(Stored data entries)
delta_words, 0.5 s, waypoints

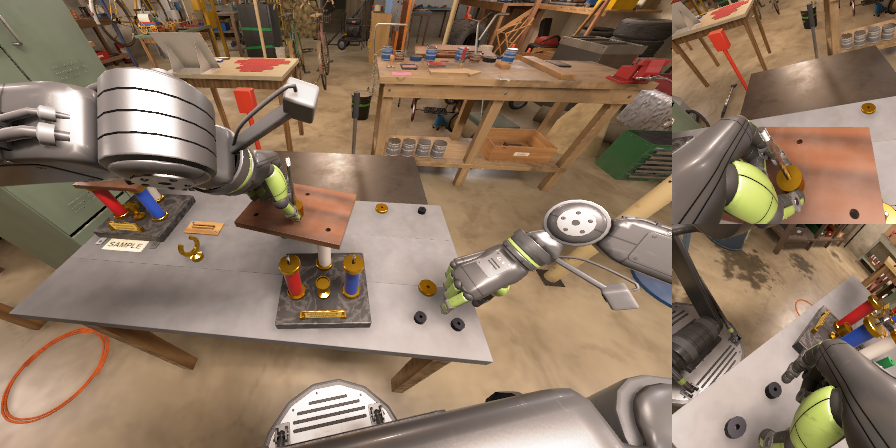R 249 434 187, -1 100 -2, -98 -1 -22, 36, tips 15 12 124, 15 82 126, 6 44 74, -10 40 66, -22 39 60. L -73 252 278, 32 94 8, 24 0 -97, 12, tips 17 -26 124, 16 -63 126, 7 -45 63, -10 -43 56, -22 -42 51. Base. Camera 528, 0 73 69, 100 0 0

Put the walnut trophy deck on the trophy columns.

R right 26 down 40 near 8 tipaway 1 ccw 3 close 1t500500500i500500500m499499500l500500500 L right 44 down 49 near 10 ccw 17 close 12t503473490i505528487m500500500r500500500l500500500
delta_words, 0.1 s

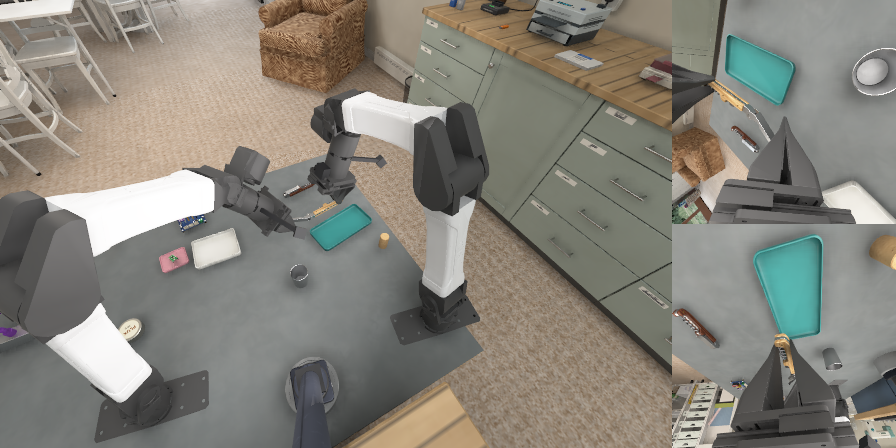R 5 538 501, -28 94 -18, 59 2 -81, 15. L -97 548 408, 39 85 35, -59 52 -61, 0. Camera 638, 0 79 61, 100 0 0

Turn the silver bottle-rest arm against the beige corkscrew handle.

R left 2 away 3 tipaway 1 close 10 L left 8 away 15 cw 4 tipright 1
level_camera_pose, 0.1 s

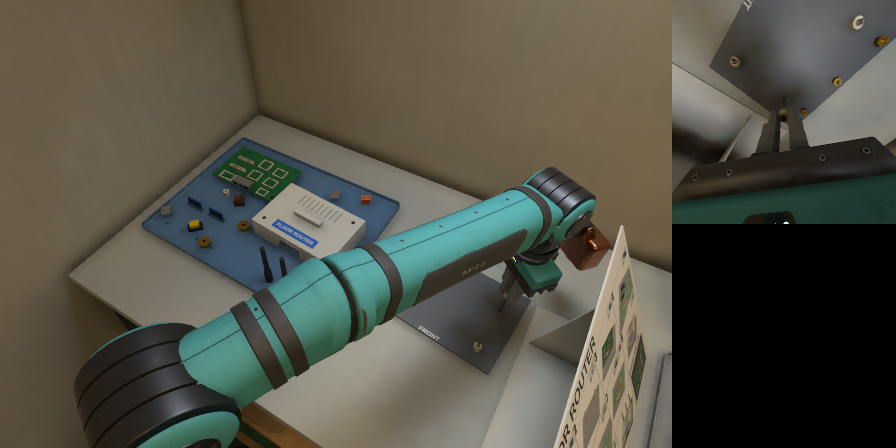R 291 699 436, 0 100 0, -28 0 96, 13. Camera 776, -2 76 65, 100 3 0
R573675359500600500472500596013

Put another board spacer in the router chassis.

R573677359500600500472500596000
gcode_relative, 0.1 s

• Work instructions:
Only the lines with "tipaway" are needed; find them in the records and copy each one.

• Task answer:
R right 26 down 40 near 8 tipaway 1 ccw 3 close 1t500500500i500500500m499499500l500500500 L right 44 down 49 near 10 ccw 17 close 12t503473490i505528487m500500500r500500500l500500500
R left 2 away 3 tipaway 1 close 10 L left 8 away 15 cw 4 tipright 1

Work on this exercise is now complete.